In a lot of deals, the intellectual property is the deal. Patents, trademarks, code, and trade secrets can make up most of a target's value, and a diligence process that treats IP as a footnote leaves you exposed. We dig into what you're actually acquiring, how defensible it is, and what liabilities come attached, then translate that into terms your deal team can use. Because our attorneys come from engineering, we read the technology and the patent claims directly instead of relying on a checklist.
Scoping the Review
Not every deal needs the same depth of IP diligence, so we start by matching the review to your objectives and timeline. A full acquisition warrants a different scope than a minority investment focused on a single asset. Industry shapes priorities too: patents drive technology deals, while trademarks carry the weight in consumer products. We build a plan that puts the limited hours where they matter most, flags the issues that can move price or kill a deal, and works within the access the seller actually gives you.
Patents and Freedom to Operate
Patent diligence has two jobs: confirm what the portfolio is worth and surface the risks that come with it. We review prosecution status and the odds pending applications grant, claim scope against the products that matter, validity exposure from prior art, remaining term and maintenance status, and the assignment chain that proves ownership. On the risk side, we assess infringement exposure from third-party patents, any pending or threatened litigation, and whether you can freely operate after closing. You get the full picture, not just a count of assets.
Brands, Trade Secrets, and Code
Beyond patents, value often hides in brands, confidential know-how, and software. We verify trademark registrations and actual use across the jurisdictions that count, plus any oppositions, coexistence deals, or restrictions on use. For trade secrets, we test whether the target actually protected them, since unprotected secrets are worthless. And for software targets, we map open source usage and license obligations, because a copyleft component buried in a core product can force source disclosure and quietly cap your post-closing flexibility.
Contracts and Change of Control
IP rights live and die by contract, so we read the agreements alongside the registrations. Inbound licenses define what third-party technology the target can use, outbound licenses can limit what it does with its own IP, and development or collaboration agreements often quietly split ownership. We pay close attention to change-of-control and anti-assignment clauses, which can trigger consents, termination rights, or lost licenses the moment your deal closes. Knowing the contractual terrain before signing is how you avoid buying rights that evaporate at closing.

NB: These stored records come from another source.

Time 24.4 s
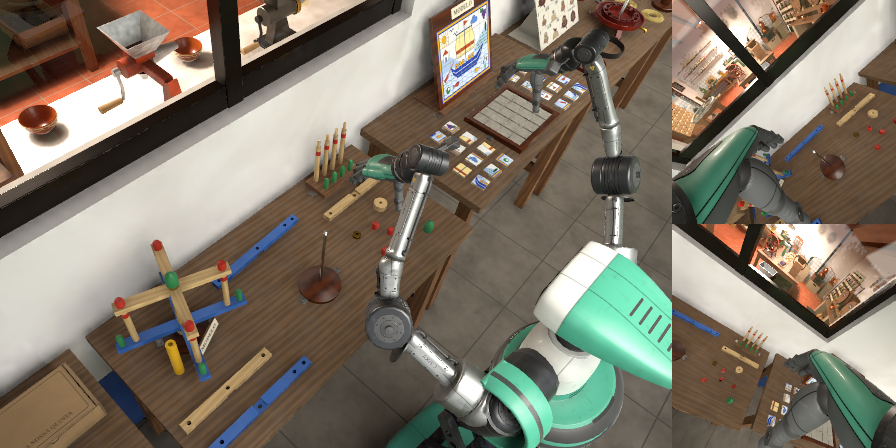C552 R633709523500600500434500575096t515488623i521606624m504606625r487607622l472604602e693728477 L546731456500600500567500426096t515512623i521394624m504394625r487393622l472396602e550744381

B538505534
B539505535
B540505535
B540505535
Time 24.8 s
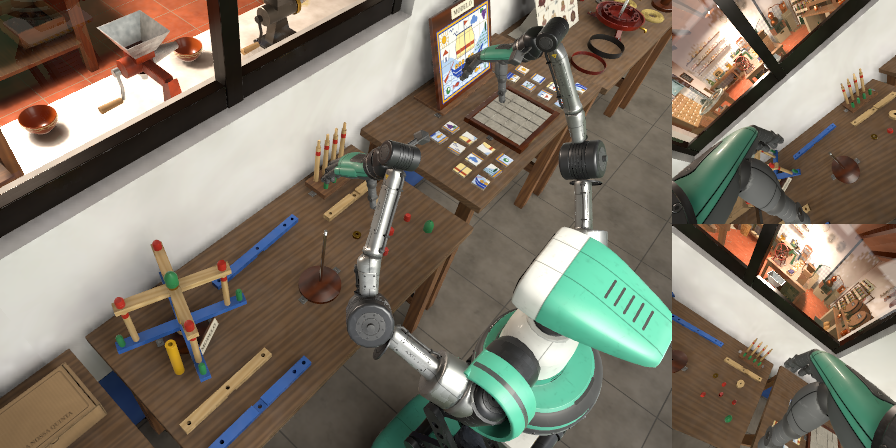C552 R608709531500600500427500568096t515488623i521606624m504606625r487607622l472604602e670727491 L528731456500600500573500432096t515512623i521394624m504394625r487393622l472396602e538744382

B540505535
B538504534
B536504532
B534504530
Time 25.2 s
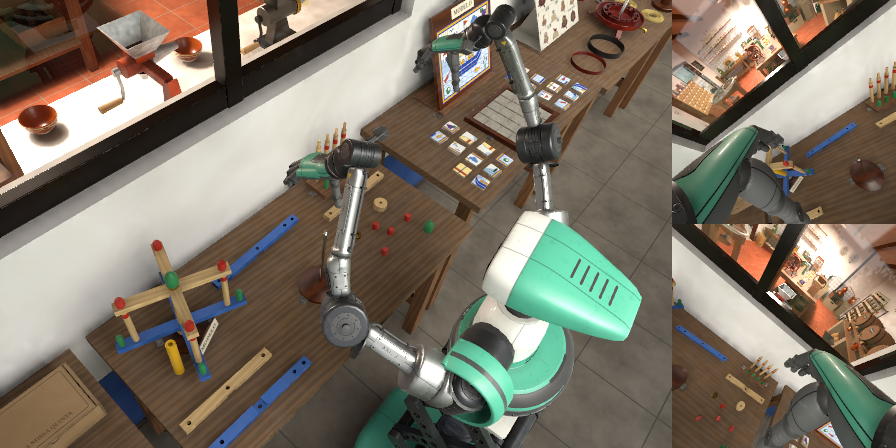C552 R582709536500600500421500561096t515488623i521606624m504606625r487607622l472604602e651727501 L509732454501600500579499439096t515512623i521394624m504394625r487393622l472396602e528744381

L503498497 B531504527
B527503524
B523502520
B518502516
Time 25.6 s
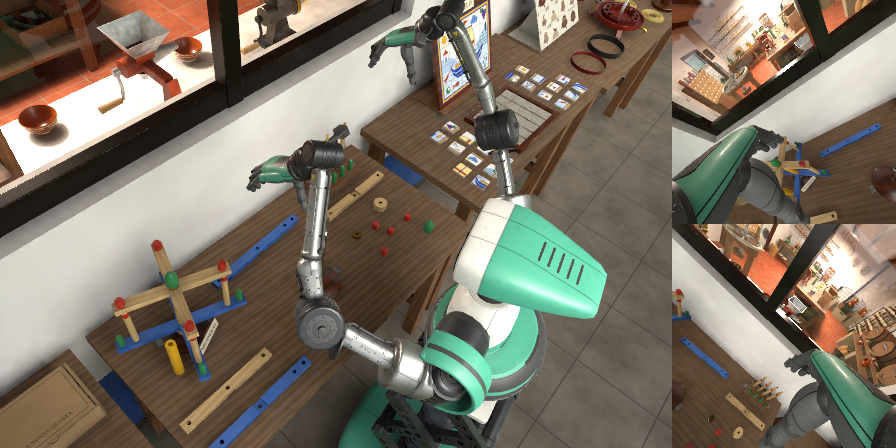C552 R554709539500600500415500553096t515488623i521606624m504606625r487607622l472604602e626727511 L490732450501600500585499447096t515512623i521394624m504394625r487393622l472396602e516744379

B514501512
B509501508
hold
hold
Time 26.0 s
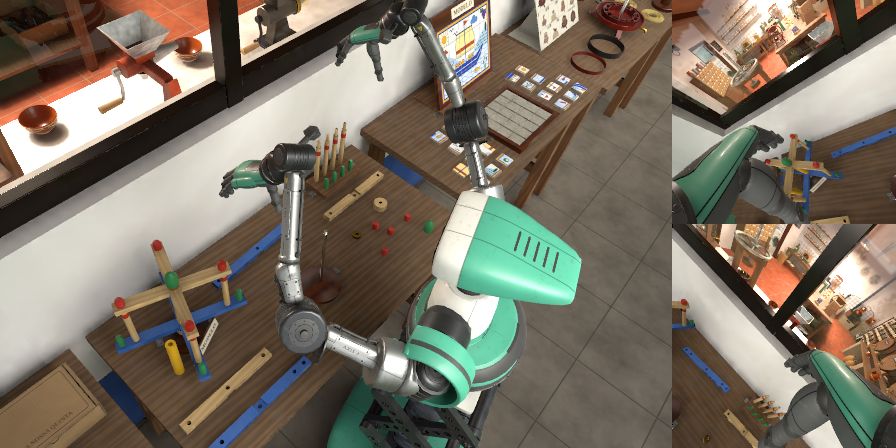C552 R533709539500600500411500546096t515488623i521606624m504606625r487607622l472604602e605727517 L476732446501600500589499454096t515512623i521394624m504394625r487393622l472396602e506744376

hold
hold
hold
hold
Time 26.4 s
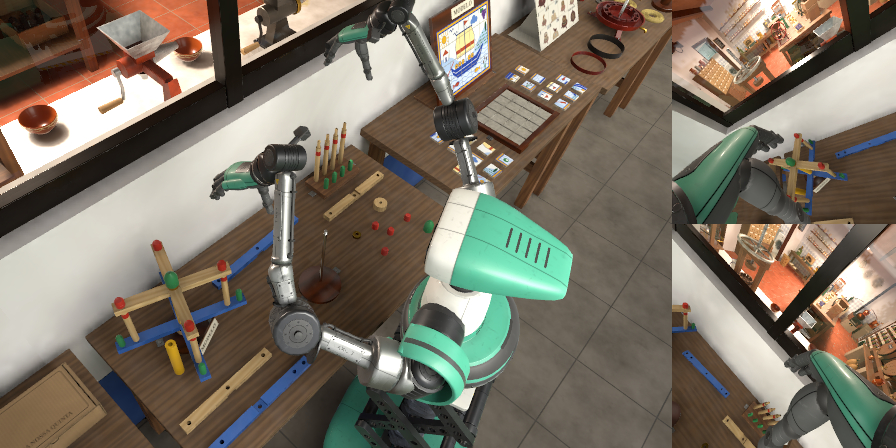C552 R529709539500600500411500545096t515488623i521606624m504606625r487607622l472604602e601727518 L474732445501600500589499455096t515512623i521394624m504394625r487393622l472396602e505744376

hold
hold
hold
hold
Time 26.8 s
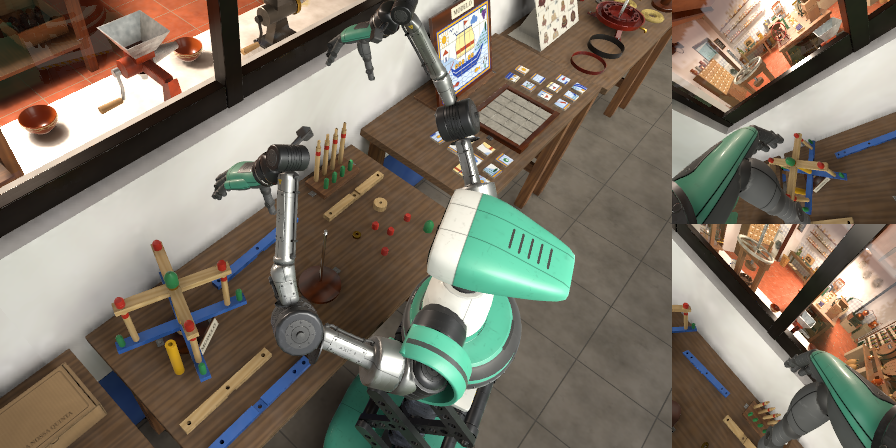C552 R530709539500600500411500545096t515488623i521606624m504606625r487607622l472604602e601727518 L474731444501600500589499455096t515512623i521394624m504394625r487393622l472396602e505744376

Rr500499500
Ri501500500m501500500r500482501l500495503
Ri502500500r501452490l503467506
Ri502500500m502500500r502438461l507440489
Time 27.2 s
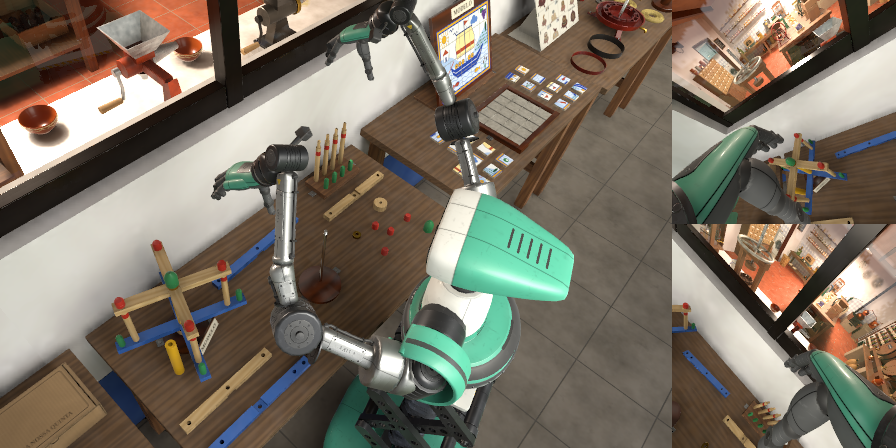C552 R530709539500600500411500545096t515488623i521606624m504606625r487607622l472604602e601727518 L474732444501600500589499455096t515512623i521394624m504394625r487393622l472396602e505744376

Turning Findings Into Deal Terms
Diligence is only useful if it shapes the documents. We translate what we find into purchase price adjustments, targeted representations and warranties, indemnities with sensible caps and baskets, escrow for contingent IP liabilities, and pre-closing fixes that clear problems before they transfer to you. The same work feeds integration: we flag the key inventors and their assignment agreements, the system dependencies, and the licenses you'll need to keep running, so the assets you paid for actually function after the deal.